Dave caught at the gate of the railing which was between him and the night clerk. He could not find the combination to open it and therefore vaulted over. He caught the clerk back of the neck by the collar and jounced him up and down hard in his chair.
“You’re asleep,” he explained. “I got to waken you up before you can sabe plain talk.”
The clerk looked up out of a white, frightened face. “Say, don’t do that. I got heart trouble,” he said in a voice dry as a whisper.
“What about that onloadin’ proposition?” asked the Arizonan.
“I’ll see to it right away.”
Presently the clerk, with a lantern in his hand, was going across to the railroad tracks in front of Dave. He had quite got over the idea that this lank youth was a safe person to make sport of.
They found the switch crew in the engine of the cab playing seven-up.
“Got a job for you. Train of cattle out at the junction,” the clerk said, swinging up to the cab.
The men finished the hand and settled up, but within a few minutes the engine was running out to the freight train.
Day was breaking before Dave tumbled into bed. He had left a call with the clerk to be wakened at noon. When the bell rang, it seemed to him that he had not been asleep five minutes.

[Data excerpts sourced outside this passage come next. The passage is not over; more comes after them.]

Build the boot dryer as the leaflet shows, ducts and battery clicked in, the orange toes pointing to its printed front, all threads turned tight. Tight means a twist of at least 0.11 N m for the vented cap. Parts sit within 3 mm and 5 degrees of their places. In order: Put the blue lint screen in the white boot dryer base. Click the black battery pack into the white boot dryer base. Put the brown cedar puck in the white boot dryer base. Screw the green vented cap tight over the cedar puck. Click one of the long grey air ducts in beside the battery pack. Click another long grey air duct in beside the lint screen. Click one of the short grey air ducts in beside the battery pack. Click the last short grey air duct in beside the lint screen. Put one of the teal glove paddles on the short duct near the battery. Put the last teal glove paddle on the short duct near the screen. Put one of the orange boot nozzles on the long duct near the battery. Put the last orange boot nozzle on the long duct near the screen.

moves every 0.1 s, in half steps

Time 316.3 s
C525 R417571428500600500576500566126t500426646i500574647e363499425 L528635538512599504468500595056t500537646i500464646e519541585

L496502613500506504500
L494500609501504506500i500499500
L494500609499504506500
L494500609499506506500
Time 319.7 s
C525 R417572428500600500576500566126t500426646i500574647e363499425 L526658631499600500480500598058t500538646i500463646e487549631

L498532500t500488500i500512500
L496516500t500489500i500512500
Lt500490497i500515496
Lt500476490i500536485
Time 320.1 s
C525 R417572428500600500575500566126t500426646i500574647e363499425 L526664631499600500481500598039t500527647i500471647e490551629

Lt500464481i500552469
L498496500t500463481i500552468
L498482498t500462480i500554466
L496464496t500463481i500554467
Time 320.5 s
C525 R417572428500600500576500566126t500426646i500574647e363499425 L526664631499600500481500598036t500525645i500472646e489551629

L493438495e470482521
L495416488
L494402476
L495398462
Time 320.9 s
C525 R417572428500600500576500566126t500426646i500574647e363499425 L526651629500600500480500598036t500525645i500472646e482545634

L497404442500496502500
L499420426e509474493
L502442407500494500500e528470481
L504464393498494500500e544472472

After he had eaten at the stockyards hotel he went out to have a look at his stock. He found that on the whole the cattle had stood the trip well. While he was still inspecting them a voice boomed at him a question.
“Well, young fellow, are you satisfied with all the trouble you’ve made me?”
He turned, to see standing before him the owner of the Fifty-Four Quarter Circle brand. The boy’s surprise fairly leaped from his eyes.
“Didn’t expect to see me here, I reckon,” the cattleman went on. “Well, I hopped a train soon as I got yore first wire. Spill yore story, young man.”
Dave told his tale, while the ranchman listened in grim silence. When Sanders had finished, the owner of the stock brought a heavy hand down on his shoulder approvingly.
“You can ship cattle for me long as you’ve a mind to, boy. You fought for that stock like as if it had been yore own. You’ll do to take along.”
Dave flushed with boyish pleasure. He had not known whether the cattleman would approve what he had done, and after the long strain of the trip this endorsement of his actions was more to him than food or drink.
“They say I’m kinda stubborn. I didn’t aim to lie down and let those guys run one over me,” he said.
“Yore stubbornness is money in my pocket. Do you want to go back and ride for the Fifty-Four Quarter Circle?”
“Maybe, after a while, Mr. West. I got business in Denver for a few days.”
The cattleman smiled. “Most of my boys have when they hit town, I notice.”
“Mine ain’t that kind. I reckon it’s some more stubbornness,” explained Dave.